しかし、障害の特徴として、どちらか一方の障害として一括りで捉えられてしまうケースも多く、併発している場合にはそれぞれの障害の特性を理解したアプローチが重要です。
発達障害の各障害ごとの特徴についても把握しておきましょう。
学習障害
学習障害は知的には障害がないものの、特定の機能において苦手を生じるもので「書字障害」や「読字障害」、「算数障害」があります。
単に「知的障害」だから勉強が苦手と一括りで捉えられてしまうこともあります。しかし、そのメカニズムは異なります。
注意欠陥・多動性障害
落ち着きがない、すぐに癇癪を起こしてしまうなど、幼児期には判断するのが難しい特徴がありますが、幼稚園や保育園で集団の中に入ると少し目立ってしまう可能性があります。

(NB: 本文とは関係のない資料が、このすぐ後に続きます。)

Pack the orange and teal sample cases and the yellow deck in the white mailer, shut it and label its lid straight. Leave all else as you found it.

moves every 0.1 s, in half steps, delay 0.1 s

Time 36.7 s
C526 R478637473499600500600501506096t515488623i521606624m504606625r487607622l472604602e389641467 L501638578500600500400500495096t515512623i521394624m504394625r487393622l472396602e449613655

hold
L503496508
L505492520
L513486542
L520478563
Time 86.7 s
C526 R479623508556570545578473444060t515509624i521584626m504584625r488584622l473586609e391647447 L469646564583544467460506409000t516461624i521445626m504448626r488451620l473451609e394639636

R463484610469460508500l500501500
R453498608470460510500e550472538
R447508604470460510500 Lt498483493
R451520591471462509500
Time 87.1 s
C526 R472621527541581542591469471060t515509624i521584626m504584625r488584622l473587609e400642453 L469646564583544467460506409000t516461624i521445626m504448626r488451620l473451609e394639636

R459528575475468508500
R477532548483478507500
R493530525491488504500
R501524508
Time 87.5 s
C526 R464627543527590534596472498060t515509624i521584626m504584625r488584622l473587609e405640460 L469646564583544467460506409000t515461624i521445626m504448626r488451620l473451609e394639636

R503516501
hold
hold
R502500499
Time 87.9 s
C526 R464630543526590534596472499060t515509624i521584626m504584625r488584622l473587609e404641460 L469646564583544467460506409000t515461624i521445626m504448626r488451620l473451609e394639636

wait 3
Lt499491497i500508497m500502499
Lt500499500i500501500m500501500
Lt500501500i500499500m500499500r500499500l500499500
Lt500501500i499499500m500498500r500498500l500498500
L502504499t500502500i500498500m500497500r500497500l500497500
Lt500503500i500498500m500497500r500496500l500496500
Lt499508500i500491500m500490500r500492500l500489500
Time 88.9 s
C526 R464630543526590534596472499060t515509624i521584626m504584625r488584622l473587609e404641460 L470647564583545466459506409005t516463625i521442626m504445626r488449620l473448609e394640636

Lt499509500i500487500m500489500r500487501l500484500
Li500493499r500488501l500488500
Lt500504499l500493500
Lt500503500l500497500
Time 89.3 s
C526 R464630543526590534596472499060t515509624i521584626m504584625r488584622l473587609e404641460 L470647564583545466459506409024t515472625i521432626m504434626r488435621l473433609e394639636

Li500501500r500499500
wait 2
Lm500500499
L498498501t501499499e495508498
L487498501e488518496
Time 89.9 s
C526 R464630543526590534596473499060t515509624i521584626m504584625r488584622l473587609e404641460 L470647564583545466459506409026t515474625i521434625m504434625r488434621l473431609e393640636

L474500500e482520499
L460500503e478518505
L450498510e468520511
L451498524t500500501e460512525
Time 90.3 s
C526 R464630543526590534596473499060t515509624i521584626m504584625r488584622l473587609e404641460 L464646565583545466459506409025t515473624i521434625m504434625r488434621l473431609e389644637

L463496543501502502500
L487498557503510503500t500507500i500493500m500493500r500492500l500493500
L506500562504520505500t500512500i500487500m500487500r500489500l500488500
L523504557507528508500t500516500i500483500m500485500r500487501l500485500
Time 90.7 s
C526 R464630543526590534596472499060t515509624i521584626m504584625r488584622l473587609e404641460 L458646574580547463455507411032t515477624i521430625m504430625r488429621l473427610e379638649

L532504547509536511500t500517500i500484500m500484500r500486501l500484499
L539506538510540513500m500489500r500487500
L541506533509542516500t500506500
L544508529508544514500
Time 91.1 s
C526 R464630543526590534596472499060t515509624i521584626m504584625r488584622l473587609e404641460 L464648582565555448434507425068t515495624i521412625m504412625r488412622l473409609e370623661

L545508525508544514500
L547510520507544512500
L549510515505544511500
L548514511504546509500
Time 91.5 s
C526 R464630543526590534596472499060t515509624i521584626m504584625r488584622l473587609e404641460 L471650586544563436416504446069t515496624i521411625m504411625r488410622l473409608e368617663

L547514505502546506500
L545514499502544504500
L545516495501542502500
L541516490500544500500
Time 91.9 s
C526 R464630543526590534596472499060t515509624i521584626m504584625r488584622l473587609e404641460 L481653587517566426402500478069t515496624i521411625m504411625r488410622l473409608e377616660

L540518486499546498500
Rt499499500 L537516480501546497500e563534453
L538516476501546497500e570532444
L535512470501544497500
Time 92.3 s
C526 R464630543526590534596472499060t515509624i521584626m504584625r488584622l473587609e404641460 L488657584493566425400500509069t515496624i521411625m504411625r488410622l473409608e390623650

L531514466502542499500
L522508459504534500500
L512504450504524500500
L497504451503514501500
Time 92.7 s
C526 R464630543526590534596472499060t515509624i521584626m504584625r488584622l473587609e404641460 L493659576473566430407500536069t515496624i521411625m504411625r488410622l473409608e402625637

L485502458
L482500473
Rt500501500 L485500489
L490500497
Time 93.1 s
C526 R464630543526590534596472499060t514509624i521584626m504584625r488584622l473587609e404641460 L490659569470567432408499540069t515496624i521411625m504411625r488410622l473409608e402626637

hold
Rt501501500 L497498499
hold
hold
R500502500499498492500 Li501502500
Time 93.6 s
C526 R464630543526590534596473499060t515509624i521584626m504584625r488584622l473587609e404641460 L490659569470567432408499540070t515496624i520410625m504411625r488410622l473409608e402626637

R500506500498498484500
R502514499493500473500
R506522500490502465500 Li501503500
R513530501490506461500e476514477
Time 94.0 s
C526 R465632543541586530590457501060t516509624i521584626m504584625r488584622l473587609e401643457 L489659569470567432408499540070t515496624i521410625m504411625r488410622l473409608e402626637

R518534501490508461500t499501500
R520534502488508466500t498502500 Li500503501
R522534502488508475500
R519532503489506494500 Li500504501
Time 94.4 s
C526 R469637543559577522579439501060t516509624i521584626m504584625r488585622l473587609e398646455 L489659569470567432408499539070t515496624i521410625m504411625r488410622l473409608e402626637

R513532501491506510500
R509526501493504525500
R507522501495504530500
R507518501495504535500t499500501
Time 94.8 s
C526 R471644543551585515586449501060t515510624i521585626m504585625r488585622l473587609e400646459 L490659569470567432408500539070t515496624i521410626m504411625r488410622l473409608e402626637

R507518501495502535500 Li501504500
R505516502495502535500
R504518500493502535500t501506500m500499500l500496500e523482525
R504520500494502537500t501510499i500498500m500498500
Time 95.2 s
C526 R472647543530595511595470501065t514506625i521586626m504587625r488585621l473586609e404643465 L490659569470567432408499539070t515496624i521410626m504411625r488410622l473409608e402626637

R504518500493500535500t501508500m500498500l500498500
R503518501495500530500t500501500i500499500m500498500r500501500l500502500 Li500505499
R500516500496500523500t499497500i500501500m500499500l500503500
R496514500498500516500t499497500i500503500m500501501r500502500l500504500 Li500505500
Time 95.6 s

周囲の理解と環境設定がポイントになるため、早期発見による特別な配慮が必要になります。
自閉症スペクトラム
目が合わない、特定のおもちゃで同じ遊びを常同的に繰り返したり、様々な特性があります。特に、対人関係やコミュニケーション、相手の気持ちを想像する力、などにおいて苦手な部分が多く見られます。
まとめ
赤ちゃんから5歳頃までの知的障害の兆候についてその特徴をまとめました。
特に赤ちゃんの時期に知的障害の兆候に気がつくのは難しいとされていますが、泣き止まない時間や頻度、極端に抱っこを嫌がるなどの特徴は知的障害を疑う基準になりうることがわかりました。
日々の様子に気になることがあれば、医師や専門の療育機関に相談することで適切な対処の仕方を知ることができ、早期診断にもつながります。
4つに分類される知的障害のなかで、軽度の場合はその兆候に気がつくのが遅れる場合があります。
早期診断は子供が安心した環境で暮らすためにとても重要なことです。